Oleh : Ence Surahman, S.Pd
(Artikel ke-28 dari program one day one article selama Bulan
Ramadhan)
Sahabat para perindu ilmu pendamba
surga. Di edisi artikel yang ke-28 ini saya ingin berbagi mengenai sedikit
kegelisahan hati saya, dan saya berharap ketika saya membagikannya denagn para
pembaca yang budiman, berharap semoga kegelisahan itu sedikit demi sedikit
semakin menghilang dan berganti dengan kebahagiaan.

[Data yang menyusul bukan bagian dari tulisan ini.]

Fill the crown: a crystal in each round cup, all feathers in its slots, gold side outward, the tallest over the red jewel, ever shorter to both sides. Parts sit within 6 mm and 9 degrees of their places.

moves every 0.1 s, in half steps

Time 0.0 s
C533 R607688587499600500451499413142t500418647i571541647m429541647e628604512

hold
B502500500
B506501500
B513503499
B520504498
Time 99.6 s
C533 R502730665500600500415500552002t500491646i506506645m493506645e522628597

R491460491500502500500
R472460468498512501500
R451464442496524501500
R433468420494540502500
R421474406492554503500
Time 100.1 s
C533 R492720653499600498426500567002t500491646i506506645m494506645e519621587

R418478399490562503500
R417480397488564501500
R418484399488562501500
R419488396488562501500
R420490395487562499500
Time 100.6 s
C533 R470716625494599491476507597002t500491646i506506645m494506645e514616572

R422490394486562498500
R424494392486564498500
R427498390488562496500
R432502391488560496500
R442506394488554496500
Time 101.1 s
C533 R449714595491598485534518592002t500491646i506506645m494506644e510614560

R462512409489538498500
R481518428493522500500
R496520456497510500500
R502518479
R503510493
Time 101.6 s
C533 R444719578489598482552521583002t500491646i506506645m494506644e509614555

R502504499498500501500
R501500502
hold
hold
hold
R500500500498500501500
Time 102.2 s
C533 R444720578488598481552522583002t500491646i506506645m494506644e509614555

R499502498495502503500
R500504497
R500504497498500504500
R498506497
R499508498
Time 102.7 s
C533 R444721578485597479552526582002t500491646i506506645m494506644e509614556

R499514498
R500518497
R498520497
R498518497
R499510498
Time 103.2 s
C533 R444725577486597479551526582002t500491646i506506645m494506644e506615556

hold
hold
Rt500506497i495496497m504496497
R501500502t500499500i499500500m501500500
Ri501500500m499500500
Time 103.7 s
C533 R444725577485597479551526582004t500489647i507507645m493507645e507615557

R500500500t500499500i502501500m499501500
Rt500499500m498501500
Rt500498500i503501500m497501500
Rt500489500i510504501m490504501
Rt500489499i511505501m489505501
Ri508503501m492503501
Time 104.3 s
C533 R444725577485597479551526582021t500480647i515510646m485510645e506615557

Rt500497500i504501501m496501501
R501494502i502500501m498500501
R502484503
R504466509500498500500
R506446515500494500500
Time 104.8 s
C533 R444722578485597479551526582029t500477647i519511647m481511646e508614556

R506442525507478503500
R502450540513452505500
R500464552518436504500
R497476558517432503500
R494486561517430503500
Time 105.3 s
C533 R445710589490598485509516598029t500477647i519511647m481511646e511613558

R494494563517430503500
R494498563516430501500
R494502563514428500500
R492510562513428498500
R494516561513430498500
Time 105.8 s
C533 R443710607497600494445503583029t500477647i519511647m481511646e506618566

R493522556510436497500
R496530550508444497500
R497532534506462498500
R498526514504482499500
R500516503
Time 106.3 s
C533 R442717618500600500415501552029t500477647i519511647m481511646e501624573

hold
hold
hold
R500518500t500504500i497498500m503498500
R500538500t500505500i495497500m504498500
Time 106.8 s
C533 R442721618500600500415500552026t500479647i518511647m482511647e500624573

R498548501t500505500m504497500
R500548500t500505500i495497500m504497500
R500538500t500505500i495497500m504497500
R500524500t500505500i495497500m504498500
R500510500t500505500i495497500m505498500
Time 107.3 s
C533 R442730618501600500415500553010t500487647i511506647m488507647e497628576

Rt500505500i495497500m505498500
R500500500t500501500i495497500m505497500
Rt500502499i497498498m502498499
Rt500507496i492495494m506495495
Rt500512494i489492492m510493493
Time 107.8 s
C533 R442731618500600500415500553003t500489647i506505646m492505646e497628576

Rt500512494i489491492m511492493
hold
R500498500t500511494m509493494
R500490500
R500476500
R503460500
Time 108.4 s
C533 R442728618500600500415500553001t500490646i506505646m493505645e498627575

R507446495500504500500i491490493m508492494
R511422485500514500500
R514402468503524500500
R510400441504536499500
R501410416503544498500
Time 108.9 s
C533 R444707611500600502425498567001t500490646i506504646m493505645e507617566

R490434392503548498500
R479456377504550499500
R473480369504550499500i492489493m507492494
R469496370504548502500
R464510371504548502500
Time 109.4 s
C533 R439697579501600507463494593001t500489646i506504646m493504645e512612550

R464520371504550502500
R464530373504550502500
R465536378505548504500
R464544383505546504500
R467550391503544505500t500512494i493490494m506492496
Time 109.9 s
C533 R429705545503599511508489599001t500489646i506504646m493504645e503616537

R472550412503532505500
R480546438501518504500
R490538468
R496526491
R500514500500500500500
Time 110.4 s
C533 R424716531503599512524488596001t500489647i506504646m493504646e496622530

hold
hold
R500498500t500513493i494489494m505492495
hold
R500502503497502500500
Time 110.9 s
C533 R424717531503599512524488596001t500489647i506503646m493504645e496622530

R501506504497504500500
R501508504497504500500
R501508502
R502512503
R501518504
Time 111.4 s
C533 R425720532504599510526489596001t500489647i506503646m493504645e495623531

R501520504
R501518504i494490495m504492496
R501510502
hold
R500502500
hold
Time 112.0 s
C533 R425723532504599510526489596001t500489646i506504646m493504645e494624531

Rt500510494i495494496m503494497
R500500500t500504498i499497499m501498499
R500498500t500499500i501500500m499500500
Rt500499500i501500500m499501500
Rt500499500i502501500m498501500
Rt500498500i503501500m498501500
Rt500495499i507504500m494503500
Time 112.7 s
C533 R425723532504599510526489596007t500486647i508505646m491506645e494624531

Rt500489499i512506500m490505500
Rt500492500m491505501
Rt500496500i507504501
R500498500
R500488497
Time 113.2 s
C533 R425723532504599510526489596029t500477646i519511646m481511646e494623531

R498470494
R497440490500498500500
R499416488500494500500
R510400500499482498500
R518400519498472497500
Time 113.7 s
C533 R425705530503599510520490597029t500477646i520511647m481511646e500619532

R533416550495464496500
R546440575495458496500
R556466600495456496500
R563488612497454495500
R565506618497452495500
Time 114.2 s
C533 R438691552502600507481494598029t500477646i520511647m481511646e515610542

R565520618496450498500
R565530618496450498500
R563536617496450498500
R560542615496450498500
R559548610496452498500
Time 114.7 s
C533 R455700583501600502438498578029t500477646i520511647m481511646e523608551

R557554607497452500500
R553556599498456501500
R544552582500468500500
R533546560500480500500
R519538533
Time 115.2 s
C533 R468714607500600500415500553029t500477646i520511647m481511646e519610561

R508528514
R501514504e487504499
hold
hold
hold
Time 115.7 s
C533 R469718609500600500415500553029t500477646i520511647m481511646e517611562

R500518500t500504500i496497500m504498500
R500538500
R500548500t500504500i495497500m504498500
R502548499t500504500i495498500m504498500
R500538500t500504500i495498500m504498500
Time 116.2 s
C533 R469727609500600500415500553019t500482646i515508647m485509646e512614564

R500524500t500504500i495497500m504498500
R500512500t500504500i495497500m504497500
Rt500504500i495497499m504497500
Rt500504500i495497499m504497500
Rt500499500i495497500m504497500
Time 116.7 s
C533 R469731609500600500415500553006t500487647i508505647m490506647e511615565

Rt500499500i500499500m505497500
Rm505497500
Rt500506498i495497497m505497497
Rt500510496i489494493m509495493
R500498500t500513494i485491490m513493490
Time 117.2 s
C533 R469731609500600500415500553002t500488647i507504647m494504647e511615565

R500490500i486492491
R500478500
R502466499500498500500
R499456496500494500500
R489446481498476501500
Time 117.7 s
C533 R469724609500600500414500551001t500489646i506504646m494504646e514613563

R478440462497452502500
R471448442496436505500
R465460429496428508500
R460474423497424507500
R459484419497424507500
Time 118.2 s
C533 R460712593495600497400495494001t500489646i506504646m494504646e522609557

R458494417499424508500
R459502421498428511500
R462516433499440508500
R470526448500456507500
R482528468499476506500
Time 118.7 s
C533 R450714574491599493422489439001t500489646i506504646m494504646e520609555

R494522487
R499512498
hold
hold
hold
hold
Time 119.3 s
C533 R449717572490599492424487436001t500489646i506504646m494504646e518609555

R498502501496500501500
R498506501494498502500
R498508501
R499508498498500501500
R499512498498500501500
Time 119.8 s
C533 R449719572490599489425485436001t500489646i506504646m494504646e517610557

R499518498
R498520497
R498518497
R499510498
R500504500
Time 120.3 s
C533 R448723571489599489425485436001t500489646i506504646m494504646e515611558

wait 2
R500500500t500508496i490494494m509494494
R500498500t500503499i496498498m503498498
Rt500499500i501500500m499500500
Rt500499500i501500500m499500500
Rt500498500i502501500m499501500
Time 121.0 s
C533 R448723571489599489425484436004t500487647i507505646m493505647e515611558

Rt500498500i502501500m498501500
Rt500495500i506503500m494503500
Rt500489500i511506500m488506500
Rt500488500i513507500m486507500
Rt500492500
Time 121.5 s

Maka dari itu sebelum
memulai membaca sampai tuntas tulisan ini saya ingin dan meminta dengan sangat,
agar para pembaca terlebih dahulu mendo’akan saya agar dijauhkan dari rasa
gelisah gundah gulana dan hati saya senantiasa diliputi rasa bahagia, dan
ketika sahabat berdo’a demikian, maka saya do’akan semoga pada saat itu juga
Allah memberikan hal yang jauh lebih baik kepada sahabat dari do’a yang sahabat
panjatkan, aamiin.
Cerita kegelisahan itu berawal dari
hal-hal yang amat sepele dan berdampak pada hal-hal yang tidak bisa
disepelekan. Saya kira beberapa diantara pembaca ada yang sepakat bahwa
ternyata yang namanya rasa gelisah, gundah gulana itu muncul karena kita sering
menyepelekan bahkan menganggap tiada apa yang sesungguhnya sudah jelas-jelas
Allah karuniakan kepada kita berupa nikmatNya.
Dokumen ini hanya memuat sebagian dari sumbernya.